People sometime refer to the Korean War as the forgotten war, but I want to take a moment to thank people for taking the time to remember those who lost their lives in that and other wars on this Memorial Day.
My uncle, Bill O’Donnell, was killed in Korea in 1951. He was a great athlete who played baseball and football at The Manlius School in New York and at Seton Hall University.
On Memorial Day in 2000 an article was published by Bill McGurn in the Wall Street Journal:
He and his wife had only been in Madison two years. His wife had a copy of “Always With Us” about the young men who gave their lives in various wars. Mr. McGurn spent ten years in Asia and came across many soldiers and visited many cemeteries there–Vietnam, Korea, Japan. He was very personally conscious of the sacrifices and final resting places of these men. He and his wife were struck by discovering in the book the fact that Bill O’Donnell had lived in their house–to find a face linked to that address. They never met the O’Donnell family, and he imagined that sad telegram that every soldier’s mother knows about even before she opens the content. He then wrote the article as a tribute to the men and families that sacrificed in a town such as Madison.

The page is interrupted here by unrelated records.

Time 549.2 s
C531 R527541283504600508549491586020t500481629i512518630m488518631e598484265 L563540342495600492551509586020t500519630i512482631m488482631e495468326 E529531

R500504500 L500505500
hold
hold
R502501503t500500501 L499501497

The article was so powerful that the Mayor of Madison then sent it to the mayor of Morristown, NJ and others to try to get the Morristown Armory named after my uncle. Through the help of people my family has never met, my uncle was honored 50 years after his death on Sept. 20, 2001 with the naming of a the Heritage Room at the armory after him.
This month my father was contacted by the Manlius-Pebble Hill School (fomerly Manlius School) to let him know that the school will be having a dedication this June for his brother and other students that were killed in the Korean and Vietnam Wars and were never honored. I am once again amazed that after so many years people still remember and honor those who have given up their lives for this country.
On this Memorial Day take some time to think about all of those who have been lost and know that you can have a large impact on preserving their memory.